I disagree strongly with this. To reduce mathematics (and philosophy in your next sentence) to not-a-science, just because it's based on deductive reasoning is doing it a major disservice.

It is especially because of its deductiveness that mathematics is such a valuable tool for science. It answers the fundamental question "assuming A, what can we prove to be true about A' and A''?". Without that deductive proof, many inductive scientific theories could not even be formulated, let alone disproven.

And then you go on stating that engineering is applying validated knowledge to solve real world problems. Do you realize that much of that validation of said knowledge has been done through mathematical models? That the only reason we have certainty in engineering is because of the deductive rigour of mathematics?




Mathematics & philosophy aren’t sciences because there are no hypotheses, experiments, and results; it’s just thinking and logic.

It’s still incredibly valuable and the basis of many good things.

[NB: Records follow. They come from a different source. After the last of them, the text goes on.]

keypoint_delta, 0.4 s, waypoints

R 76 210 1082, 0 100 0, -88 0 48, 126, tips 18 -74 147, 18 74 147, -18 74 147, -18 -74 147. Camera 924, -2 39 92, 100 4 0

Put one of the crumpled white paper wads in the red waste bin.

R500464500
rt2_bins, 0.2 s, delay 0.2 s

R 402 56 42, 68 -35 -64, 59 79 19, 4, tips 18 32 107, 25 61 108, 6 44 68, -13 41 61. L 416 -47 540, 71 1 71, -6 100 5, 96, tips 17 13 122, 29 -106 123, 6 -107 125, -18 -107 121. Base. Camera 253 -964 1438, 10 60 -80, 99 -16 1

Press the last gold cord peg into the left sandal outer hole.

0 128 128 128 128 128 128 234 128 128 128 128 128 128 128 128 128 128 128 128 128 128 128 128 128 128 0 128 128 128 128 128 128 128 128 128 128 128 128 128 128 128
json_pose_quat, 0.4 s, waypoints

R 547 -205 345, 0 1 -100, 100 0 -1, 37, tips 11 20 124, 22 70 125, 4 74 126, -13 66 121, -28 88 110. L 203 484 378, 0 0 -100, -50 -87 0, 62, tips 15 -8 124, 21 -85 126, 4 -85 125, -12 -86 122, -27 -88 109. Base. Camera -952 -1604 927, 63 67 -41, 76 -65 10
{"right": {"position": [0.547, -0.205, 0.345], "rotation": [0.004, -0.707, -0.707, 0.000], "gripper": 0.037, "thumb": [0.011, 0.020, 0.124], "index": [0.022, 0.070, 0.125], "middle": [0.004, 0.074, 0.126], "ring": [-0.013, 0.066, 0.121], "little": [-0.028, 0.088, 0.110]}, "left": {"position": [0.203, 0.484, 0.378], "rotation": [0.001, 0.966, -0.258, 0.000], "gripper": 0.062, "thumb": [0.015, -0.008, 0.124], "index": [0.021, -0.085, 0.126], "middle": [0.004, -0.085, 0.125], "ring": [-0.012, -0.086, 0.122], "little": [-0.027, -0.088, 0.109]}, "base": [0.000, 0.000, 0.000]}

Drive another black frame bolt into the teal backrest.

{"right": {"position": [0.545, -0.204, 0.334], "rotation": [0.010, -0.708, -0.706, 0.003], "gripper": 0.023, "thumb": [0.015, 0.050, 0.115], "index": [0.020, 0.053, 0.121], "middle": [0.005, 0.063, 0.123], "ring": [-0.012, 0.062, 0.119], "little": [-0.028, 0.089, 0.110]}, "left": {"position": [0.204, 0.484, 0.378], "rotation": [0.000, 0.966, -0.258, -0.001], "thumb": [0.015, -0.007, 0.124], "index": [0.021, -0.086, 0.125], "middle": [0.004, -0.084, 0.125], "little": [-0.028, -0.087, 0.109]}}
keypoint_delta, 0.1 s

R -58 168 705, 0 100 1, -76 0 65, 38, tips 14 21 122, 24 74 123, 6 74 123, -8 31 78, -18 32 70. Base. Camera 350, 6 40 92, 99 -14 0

I would also add that engineering isn’t only working with existing scientific knowledge; we were building steam trains and optimizing them long before we started doing scientific thermodynamics.


Generally in math, they call hypotheses "conjectures," and proofs are similar to results.


Science and math are definitely good friends and so I'm sure lots of analogies between the two could be made, but I believe the comment was getting at the epistemological difference between 'proven' (the happy state in mathematics) and 'not contradicted by experimental evidence' (the happy state in science).